But you seem so together…..
“But you always seem so happy and confident… you seem so together”, is the typical response that I get from someone when I confide in them that I have a long history of suffering from anxiety and panic disorder. There- the cat’s out of the bag. Even though it started back in my early 20′s (only a smidge more than a few years ago), with panic attacks and shortness of breath, I didn’t feel like I was on my way to becoming the mayor of Crazytown until about ten weeks after my first baby was born. Accompanying the usual roller coaster of postpartum hormones and emotions, I was steamrolled by grief over the death of my grandma, who held onto life by a string, just so she could meet her first great-grandbaby. She passed away when my daughter was only eight weeks old, and that is about when my world was started to turn askew.
I realize now that I was suffering from postpartum depression, but at the time, I was convinced that I would never be “normal” again.

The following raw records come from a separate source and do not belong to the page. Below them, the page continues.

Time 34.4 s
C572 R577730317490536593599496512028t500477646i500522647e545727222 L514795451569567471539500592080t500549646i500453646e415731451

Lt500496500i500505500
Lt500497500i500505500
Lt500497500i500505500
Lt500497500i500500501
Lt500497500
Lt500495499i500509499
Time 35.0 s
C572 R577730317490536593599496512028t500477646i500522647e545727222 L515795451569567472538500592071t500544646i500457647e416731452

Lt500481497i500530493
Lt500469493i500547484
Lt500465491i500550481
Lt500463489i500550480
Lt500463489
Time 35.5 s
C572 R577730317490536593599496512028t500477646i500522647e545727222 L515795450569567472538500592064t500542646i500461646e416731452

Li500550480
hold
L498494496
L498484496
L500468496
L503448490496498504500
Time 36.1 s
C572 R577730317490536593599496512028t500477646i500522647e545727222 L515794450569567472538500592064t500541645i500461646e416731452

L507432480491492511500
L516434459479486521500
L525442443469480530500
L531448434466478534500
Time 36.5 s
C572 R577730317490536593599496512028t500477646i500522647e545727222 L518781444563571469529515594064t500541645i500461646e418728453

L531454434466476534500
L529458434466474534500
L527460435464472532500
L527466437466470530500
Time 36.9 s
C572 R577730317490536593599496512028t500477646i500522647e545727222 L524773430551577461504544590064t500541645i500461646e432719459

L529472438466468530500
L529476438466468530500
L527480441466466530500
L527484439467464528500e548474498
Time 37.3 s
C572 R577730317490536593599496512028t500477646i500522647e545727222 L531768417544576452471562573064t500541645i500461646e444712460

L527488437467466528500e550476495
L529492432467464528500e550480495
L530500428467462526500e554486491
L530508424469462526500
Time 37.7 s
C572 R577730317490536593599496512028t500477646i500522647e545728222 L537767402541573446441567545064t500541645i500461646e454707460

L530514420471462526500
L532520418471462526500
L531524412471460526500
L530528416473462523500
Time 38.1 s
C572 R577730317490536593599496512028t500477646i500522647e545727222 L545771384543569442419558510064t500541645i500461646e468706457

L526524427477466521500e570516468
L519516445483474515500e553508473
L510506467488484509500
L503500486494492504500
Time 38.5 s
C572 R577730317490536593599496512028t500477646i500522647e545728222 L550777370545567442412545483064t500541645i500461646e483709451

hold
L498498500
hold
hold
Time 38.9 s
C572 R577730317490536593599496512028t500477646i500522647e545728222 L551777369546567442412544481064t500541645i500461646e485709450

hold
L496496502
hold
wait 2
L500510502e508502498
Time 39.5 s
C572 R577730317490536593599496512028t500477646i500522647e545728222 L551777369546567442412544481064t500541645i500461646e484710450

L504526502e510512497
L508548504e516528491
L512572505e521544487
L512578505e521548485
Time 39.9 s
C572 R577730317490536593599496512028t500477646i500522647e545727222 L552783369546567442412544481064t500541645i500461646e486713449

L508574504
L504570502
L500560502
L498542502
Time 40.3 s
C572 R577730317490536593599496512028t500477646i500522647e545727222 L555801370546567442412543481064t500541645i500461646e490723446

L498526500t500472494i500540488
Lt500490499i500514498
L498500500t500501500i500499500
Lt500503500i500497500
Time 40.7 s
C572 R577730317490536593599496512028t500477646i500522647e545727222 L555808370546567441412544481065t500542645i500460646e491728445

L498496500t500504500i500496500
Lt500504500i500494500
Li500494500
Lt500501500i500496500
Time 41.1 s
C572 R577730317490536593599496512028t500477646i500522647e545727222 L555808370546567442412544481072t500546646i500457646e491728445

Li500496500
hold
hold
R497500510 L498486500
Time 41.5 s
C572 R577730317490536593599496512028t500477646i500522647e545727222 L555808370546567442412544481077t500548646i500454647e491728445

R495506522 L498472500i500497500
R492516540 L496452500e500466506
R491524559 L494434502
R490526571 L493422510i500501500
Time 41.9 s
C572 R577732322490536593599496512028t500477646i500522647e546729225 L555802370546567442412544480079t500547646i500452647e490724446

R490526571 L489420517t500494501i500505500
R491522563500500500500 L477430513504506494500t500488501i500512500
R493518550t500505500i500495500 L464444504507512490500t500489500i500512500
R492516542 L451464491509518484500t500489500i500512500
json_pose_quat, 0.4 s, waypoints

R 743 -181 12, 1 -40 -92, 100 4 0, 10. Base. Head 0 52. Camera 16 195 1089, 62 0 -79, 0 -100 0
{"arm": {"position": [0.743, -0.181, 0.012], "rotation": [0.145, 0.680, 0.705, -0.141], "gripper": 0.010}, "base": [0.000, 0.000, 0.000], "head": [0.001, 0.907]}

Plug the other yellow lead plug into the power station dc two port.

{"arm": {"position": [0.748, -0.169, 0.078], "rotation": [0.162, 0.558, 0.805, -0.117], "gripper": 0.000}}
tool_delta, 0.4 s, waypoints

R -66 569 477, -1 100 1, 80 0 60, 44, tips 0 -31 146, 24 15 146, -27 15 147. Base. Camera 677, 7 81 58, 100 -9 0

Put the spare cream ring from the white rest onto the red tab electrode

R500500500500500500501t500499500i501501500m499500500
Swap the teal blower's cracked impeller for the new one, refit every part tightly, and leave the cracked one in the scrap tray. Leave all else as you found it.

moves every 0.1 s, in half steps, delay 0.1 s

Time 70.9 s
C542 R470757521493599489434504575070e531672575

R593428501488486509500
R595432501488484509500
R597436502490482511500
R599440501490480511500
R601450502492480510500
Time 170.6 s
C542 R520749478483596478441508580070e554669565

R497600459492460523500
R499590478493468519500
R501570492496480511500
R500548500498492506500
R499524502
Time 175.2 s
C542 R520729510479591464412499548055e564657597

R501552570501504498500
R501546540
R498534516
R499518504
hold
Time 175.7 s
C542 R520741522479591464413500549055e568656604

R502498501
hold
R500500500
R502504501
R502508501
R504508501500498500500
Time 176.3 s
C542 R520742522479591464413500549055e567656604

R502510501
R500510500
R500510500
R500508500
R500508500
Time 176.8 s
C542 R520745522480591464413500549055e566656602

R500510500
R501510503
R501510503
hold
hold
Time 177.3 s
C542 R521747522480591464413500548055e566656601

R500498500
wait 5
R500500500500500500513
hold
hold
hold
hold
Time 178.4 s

I would wake in the middle of the night in frozen terror, convinced that someone was conspiring to take my baby (who slept in a bassinet right next to my bed) or break into our home. I would get out of bed three and four times a night to make sure that the doors and windows were locked, in addition to the usual every-three-hour feedings that my daughter demanded. The combination resulted in my sleeping only a couple of hours nightly, for months at a time. I was so frayed and frazzled, like a rubber band that has been pulled so tightly, you can nearly predict the moment that it is going to snap.
At the end of a postpartum follow-up appointment, my wonderful and very attentive doctor must have noticed that my eyes were more hollow than usual, my under-eye circles a little darker, and my disposition more sallow. As we were saying good-bye, she gently put her hand on my shoulder, and asked me, “are you doing alright? I mean really doing okay?” I could feel the surging crack start to splinter the delicate “Supermom” veneer that I had so successfully hidden behind, and out of that crack, my tears and emotions poured. I told her about my grandma, and my fear, and how little I was sleeping, and I sobbed huge crocodile tears when I was describing my middle-of-the-night panic episodes where I thought that people were going to hurt me or my child. I thought for sure that she was going to order a straight-jacket for me right then and there, and held my breath as I waited to see how she would respond to my admissions. I will never forget the way she so reassuringly and softly said, “none of this is your fault, you are a wonderful mother, and you will not go crazy.” I so badly wanted to believe her. She sent me home with several different resources to learn about depression and anxiety, yoga, meditation and medication. After a week or so of trying the holistic remedies, I did my research on different medications for depression and anxiety, and decided that it was a route that I had to try.
Seven years later, I have been off and on, mixed and matched, increased and decreased on all different arrays and cocktails of medications for anxiety and depression. In hindsight, I wish that I had given the yoga and meditation more effort, but I truly think that I was so depleted and desperate at the time, that I needed the most aggressive form of treatment, that would work in the shortest amount of time. Within weeks of taking my first dose of Zoloft, I began to realize that I was sleeping better (or as good as one can with an infant), I was not as sensitive and fearful, and I was starting to feel a little more like myself.
What I didn’t realize, and what has taken me years to realize, is that I was becoming “flat”. The flame that sparked my fire, that lent me my creative edge, and fueled my entrepreneurial spirit, was slowly beginning to extinguish. It’s time to take off the cast, and see what I can do to heal those past wounds. Now is the time for me to learn other methods of coping with my anxiety, and I intend to keep trying until something works. It has been six days since I weaned myself off of Buproprion, and there have been several days where I have experienced some disconcerting side effects, like dizziness, nausea and headaches. But, I am determined to find a better way to live. I am not against psychological medications, and agree that people really do have chemical imbalances which cause them to have to rely on these medications to live their lives. But for myself, personally, there must be a better answer. I want to unlock my potential, unleash my creativity, drop-kick my fear and anxiety, and find out what’s really under all of my layers. I will keep you posted on how this process plays out and the different skills and tactics that I pick up along the way that help get me to my goal of being more healthy on the inside. Don’t expect me to walk around chanting like a Buddhist monk, while contorting myself into poses likely seen on stage at Cirque Du Soleil, but do look forward (a.k.a. you’ve been warned), to me getting a little bit of my spark back.